Edison licked his hand. Joe traced the frenetic movements of discharging synapses on his wall. “So fragile.”

A quick knock on his door, and Dr. Gemma Plantec entered. A tiny but formidable woman, she worked as Pellucid’s chief neurobiologist.

“I want to go over some data before you leave.” Her brown eyes flicked to the brain displayed on the wall. “Are you finally ready for it?”

“The evidence on ECT for my type of disorder is inconclusive.”

“It helps with depression, and there are preliminary indications it might help with PTSD.” She moved close to the brain on the wall and scrutinized it as if it had the answers.

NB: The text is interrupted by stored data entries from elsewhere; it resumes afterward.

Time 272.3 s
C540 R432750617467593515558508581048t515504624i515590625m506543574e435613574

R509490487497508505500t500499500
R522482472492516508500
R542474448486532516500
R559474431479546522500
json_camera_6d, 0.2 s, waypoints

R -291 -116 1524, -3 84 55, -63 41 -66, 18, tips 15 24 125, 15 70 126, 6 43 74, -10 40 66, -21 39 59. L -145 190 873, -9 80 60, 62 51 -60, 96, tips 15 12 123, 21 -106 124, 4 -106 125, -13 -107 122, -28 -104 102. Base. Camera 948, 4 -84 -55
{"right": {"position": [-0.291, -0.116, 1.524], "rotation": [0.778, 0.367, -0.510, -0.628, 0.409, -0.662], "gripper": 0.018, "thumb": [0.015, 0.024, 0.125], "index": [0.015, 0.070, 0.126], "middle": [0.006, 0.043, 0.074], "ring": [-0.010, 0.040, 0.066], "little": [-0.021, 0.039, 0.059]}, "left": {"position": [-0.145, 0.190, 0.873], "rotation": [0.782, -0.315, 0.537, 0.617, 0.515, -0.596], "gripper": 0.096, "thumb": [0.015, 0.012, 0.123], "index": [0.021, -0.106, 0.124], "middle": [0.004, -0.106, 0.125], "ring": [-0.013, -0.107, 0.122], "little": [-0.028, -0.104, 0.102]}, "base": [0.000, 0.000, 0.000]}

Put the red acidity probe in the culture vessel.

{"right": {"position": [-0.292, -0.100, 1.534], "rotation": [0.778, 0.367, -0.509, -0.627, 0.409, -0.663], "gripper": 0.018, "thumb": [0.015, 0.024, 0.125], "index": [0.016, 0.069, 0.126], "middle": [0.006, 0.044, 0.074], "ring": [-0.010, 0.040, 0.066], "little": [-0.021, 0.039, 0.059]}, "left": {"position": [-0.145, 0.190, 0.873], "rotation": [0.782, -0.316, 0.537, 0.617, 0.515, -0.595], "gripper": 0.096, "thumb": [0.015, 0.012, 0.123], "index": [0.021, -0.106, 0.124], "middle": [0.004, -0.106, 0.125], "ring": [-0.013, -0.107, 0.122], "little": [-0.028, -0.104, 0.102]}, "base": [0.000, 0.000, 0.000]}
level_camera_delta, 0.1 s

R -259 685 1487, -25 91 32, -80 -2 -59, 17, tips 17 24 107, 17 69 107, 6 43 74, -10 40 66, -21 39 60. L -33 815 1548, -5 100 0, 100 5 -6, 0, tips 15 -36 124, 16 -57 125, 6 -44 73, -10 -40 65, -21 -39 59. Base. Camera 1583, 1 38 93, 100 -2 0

Edison peeked around the side of the desk. “Hello, Edison.”

The dog wagged his tail once, then returned to Joe’s side.

“I can arrange for you to have a treatment,” she said. “Bring everything you need here.”

“We could.” Most of his medical care was attended to at his office or his home, as he couldn’t go outside. Fortunately, he was wealthy. He felt for those who were trapped in even smaller realms than he was, with even fewer resources. “But I’m not ready.”

She ran one hand through her close-cropped black curls. “You’re the patient.”

“I thought I was the CEO.”

“That, too.” She conceded the point with a shake of her head. “You’re making good progress, even if it’s slower than you’d like.”

“I feel like I’m going to spend the rest of my life haunting Grand Central and the tunnels like Erik in Phantom of the Opera.” Even to himself, he sounded bitter. He hated being trapped — Grand Central, the tunnels, buildings he could access via steam tunnels. His entire world. No fresh air in his lungs, no rain on his skin, no true stars above his head. He was closed inside an artificial universe, his life as constrained as a player in a video game.

Her face softened, and he wanted to apologize, because this wasn’t her fault, but someone knocked.

“Come in,” he called.

Marnie, his executive assistant, opened the door and stuck her head through. “Sorry to interrupt. You’re due at the sub in a half hour.”

“Five minutes.” He had synesthesia and the color for five (brown) appeared in his mind. This brain quirk often came in handy in his mathematical world, helping him to find patterns in massive arrays of data.

The brain on the wall pulsed, and Marnie looked over at it. “What’s happening to that brain?”

“Electroconvulsive therapy,” Dr. Plantec said.

“Like in One Flew Over the Cuckoo’s Nest?” Marnie’s eyes never left the convulsing brain.

“Kind of,” Joe said.

“It’s come a long way since that unfortunate depiction.” Dr. Plantec pursed her lips. “And it wasn’t even accurate at the time.”

Marnie glanced between them. “Just say no.”

She stepped back and closed the door.

“She makes a compelling point,” Joe said. “Succinct, too.”

“Shall we review the data?” Dr. Plantec set her tablet on his desk, and they spent the next few minutes discussing her latest results. She was brilliant, and he was lucky to have recruited her.

And she was usually right.

Nothing else was working fast enough — drugs made him stupid and slow and still didn’t help, talk therapy made it worse, and his Pellucid desensitization was proceeding by only millimeters at a time. His condition was caused by an untested drug, not an actual memory, and it responded differently than other people’s phobias.

Maybe ECT was the answer. But a side effect of that treatment was amnesia. Sometimes, the patient just lost memories from around the time of the treatment, but other times, longer-term memories disappeared, too. He wasn’t ready to part with those. He’d lost too much already.